Page 2 of 2 | Previous page
Fabius Maximus:
May 25th, 2007 at 2:41 am
Astonishing that the meaning of risk and uncertainty remains unclear to so many professionals for whom the distinction is vital.
The distinction is old. Modern analytical treatment perhaps starts with Frank H. Knight’s 1921 treatise “Risk, Uncertainty and Profit.”

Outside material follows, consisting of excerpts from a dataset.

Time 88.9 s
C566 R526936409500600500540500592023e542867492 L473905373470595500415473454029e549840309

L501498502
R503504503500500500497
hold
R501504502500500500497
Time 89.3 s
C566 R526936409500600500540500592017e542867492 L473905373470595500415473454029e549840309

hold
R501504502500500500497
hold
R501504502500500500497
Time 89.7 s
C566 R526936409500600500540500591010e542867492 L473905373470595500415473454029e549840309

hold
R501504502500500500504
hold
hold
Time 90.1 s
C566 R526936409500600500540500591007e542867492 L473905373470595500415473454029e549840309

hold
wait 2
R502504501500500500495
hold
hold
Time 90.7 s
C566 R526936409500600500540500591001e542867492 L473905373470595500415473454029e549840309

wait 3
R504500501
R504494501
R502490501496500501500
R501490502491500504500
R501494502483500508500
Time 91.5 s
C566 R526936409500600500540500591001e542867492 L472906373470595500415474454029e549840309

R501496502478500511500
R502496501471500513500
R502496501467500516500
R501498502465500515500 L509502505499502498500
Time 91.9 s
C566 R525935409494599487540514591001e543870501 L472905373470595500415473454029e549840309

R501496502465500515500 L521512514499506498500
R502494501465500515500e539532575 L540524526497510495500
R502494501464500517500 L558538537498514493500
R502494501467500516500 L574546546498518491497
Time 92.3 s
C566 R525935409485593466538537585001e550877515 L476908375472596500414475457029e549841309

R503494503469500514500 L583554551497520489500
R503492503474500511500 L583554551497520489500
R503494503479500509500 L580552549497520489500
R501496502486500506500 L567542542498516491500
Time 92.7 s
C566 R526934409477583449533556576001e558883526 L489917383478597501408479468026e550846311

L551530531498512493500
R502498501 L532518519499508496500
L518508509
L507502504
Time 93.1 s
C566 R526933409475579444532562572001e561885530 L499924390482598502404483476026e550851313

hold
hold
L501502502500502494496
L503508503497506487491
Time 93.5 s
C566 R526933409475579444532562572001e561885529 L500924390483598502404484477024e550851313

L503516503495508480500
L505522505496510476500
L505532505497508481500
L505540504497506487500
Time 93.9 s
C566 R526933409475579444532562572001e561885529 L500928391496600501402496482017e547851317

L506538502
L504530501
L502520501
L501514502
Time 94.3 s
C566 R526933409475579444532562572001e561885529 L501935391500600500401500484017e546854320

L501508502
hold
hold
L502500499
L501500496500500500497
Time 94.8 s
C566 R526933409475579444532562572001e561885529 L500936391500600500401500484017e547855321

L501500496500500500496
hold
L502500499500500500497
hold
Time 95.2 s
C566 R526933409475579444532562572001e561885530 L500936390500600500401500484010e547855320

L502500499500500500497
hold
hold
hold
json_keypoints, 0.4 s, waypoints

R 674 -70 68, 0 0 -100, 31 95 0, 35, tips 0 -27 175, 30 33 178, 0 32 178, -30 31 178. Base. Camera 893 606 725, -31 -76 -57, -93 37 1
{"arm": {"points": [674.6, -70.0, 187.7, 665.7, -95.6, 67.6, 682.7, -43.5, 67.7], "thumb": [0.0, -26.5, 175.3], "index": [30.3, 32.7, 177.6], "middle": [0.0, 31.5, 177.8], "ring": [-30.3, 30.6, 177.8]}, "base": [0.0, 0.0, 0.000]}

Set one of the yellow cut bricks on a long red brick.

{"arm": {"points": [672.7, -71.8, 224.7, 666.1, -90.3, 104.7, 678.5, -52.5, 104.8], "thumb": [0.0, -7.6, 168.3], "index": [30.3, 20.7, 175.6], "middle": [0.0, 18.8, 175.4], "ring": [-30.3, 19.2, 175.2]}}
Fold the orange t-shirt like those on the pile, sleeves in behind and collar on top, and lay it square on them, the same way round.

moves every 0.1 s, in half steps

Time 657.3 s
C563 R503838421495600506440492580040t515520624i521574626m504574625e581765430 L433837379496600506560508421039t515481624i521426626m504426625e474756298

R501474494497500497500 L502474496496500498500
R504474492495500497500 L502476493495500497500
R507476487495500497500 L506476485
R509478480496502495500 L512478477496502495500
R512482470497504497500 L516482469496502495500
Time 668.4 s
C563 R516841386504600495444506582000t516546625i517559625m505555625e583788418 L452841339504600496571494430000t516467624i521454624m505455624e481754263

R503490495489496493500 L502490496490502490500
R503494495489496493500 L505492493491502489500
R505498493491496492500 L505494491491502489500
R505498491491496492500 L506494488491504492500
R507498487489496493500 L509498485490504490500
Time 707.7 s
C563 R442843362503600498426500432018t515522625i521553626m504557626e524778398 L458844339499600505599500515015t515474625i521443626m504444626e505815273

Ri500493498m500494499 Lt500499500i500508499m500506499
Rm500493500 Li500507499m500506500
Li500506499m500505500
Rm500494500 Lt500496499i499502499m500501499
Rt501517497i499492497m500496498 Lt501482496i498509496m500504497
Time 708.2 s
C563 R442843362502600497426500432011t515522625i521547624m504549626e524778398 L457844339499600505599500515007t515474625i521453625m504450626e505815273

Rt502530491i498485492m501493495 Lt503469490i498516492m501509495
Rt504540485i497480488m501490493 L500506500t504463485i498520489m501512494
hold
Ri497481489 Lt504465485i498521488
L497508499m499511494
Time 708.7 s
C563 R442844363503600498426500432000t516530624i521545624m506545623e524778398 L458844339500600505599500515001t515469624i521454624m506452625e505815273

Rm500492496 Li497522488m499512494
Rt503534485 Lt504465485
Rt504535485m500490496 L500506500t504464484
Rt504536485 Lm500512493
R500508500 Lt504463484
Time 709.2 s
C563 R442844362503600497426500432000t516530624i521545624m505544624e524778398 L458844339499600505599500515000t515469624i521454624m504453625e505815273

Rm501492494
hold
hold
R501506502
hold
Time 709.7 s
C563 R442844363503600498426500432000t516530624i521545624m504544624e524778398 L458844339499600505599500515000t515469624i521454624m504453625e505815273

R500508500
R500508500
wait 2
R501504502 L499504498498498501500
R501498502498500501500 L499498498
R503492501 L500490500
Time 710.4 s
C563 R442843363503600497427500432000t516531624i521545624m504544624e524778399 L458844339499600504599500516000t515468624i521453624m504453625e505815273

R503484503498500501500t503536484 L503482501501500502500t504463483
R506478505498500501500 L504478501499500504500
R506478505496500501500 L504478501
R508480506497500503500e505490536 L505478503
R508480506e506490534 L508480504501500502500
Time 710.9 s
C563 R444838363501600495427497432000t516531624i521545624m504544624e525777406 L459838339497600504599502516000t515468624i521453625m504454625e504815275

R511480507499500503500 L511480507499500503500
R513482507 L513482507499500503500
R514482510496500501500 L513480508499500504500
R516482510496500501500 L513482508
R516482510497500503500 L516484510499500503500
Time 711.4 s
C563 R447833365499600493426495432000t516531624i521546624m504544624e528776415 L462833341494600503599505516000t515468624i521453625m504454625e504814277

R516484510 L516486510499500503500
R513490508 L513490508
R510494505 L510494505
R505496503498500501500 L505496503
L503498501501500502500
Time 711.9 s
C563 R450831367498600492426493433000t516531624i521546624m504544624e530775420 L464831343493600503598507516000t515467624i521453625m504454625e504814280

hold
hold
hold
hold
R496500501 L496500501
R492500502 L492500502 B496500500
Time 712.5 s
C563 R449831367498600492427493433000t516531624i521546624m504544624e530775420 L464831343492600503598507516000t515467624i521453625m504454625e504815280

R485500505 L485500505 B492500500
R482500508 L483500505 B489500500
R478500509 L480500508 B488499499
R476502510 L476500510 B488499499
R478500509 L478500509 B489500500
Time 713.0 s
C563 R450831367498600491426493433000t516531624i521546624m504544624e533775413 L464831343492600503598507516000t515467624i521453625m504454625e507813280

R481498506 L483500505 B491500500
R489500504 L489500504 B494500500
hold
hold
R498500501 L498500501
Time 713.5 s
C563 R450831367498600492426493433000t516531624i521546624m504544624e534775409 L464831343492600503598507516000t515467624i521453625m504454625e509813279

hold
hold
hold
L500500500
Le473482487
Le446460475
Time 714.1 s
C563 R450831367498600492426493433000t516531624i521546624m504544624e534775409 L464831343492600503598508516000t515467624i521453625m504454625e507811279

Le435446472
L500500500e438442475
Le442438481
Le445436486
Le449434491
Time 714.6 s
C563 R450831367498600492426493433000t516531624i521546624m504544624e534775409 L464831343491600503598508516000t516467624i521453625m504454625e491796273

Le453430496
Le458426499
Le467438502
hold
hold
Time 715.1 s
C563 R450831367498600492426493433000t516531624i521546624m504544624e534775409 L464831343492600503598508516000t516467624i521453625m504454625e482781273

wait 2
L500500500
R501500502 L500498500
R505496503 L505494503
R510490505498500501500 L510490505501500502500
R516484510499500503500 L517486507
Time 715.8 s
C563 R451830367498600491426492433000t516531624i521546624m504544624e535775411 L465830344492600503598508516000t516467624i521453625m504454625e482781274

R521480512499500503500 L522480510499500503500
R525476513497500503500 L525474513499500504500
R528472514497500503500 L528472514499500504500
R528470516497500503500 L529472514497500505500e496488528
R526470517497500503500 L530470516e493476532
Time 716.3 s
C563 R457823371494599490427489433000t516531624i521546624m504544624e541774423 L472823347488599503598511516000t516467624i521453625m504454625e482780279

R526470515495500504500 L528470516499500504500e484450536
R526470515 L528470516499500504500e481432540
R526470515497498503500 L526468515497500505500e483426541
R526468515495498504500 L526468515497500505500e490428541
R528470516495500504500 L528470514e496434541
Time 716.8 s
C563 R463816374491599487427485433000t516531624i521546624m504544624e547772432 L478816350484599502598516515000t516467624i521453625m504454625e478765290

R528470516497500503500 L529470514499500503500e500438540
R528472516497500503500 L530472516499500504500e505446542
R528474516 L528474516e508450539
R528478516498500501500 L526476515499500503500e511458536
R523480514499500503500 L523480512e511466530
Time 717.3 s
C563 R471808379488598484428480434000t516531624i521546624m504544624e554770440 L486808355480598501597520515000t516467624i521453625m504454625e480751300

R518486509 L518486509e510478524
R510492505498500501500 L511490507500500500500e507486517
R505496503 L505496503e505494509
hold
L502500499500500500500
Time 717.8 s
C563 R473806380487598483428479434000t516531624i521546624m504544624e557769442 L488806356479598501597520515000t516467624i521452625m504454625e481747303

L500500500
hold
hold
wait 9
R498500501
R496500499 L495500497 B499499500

The most widely know definitions are those of John Maynard Keynes:
“By `uncertain’ knowledge, let me explain, I do not mean merely to distinguish what is known for certain from what is only probable. The game of roulette is not subject, in this sense, to uncertainty…The sense in which I am using the term is that in which the prospect of a European war is uncertain, or the price of copper and the rate of interest twenty years hence…About these matters there is no scientific basis on which to form any calculable probability whatever. We simply do not know.”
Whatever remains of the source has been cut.